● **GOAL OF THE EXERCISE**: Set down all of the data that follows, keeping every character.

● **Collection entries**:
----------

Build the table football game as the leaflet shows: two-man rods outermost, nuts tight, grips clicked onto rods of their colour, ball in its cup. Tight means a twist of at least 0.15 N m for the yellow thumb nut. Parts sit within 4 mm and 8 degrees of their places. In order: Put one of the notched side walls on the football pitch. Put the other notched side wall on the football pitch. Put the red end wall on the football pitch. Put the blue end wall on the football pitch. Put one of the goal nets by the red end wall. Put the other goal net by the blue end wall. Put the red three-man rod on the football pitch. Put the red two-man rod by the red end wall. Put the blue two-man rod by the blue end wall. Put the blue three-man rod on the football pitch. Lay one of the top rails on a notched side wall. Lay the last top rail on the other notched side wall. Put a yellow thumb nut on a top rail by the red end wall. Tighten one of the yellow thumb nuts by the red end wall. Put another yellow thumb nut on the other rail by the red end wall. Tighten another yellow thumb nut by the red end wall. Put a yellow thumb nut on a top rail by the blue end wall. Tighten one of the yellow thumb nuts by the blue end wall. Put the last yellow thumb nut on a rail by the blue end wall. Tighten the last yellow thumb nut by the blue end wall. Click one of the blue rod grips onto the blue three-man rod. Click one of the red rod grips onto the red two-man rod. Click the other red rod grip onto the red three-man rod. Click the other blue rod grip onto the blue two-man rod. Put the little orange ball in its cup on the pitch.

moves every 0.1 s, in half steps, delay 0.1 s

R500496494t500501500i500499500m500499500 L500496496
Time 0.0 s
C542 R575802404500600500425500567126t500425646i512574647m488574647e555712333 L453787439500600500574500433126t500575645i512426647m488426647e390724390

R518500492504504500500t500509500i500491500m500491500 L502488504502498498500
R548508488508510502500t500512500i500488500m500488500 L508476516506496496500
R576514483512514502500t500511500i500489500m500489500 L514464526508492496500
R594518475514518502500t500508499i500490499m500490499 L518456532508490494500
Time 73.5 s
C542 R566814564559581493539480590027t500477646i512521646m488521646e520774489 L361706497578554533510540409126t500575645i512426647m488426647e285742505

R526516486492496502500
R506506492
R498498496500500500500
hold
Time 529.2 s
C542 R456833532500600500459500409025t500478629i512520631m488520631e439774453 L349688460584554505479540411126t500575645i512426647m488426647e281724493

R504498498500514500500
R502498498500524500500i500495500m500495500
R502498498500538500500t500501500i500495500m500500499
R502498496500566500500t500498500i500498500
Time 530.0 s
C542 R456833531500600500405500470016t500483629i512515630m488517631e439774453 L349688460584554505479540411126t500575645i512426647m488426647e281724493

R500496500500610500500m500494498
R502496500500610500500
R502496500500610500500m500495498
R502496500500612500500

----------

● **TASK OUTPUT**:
Build the table football game as the leaflet shows: two-man rods outermost, nuts tight, grips clicked onto rods of their colour, ball in its cup. Tight means a twist of at least 0.15 N m for the yellow thumb nut. Parts sit within 4 mm and 8 degrees of their places. In order: Put one of the notched side walls on the football pitch. Put the other notched side wall on the football pitch. Put the red end wall on the football pitch. Put the blue end wall on the football pitch. Put one of the goal nets by the red end wall. Put the other goal net by the blue end wall. Put the red three-man rod on the football pitch. Put the red two-man rod by the red end wall. Put the blue two-man rod by the blue end wall. Put the blue three-man rod on the football pitch. Lay one of the top rails on a notched side wall. Lay the last top rail on the other notched side wall. Put a yellow thumb nut on a top rail by the red end wall. Tighten one of the yellow thumb nuts by the red end wall. Put another yellow thumb nut on the other rail by the red end wall. Tighten another yellow thumb nut by the red end wall. Put a yellow thumb nut on a top rail by the blue end wall. Tighten one of the yellow thumb nuts by the blue end wall. Put the last yellow thumb nut on a rail by the blue end wall. Tighten the last yellow thumb nut by the blue end wall. Click one of the blue rod grips onto the blue three-man rod. Click one of the red rod grips onto the red two-man rod. Click the other red rod grip onto the red three-man rod. Click the other blue rod grip onto the blue two-man rod. Put the little orange ball in its cup on the pitch.

moves every 0.1 s, in half steps, delay 0.1 s

R500496494t500501500i500499500m500499500 L500496496
Time 0.0 s
C542 R575802404500600500425500567126t500425646i512574647m488574647e555712333 L453787439500600500574500433126t500575645i512426647m488426647e390724390

R518500492504504500500t500509500i500491500m500491500 L502488504502498498500
R548508488508510502500t500512500i500488500m500488500 L508476516506496496500
R576514483512514502500t500511500i500489500m500489500 L514464526508492496500
R594518475514518502500t500508499i500490499m500490499 L518456532508490494500
Time 73.5 s
C542 R566814564559581493539480590027t500477646i512521646m488521646e520774489 L361706497578554533510540409126t500575645i512426647m488426647e285742505

R526516486492496502500
R506506492
R498498496500500500500
hold
Time 529.2 s
C542 R456833532500600500459500409025t500478629i512520631m488520631e439774453 L349688460584554505479540411126t500575645i512426647m488426647e281724493

R504498498500514500500
R502498498500524500500i500495500m500495500
R502498498500538500500t500501500i500495500m500500499
R502498496500566500500t500498500i500498500
Time 530.0 s
C542 R456833531500600500405500470016t500483629i512515630m488517631e439774453 L349688460584554505479540411126t500575645i512426647m488426647e281724493

R500496500500610500500m500494498
R502496500500610500500
R502496500500610500500m500495498
R502496500500612500500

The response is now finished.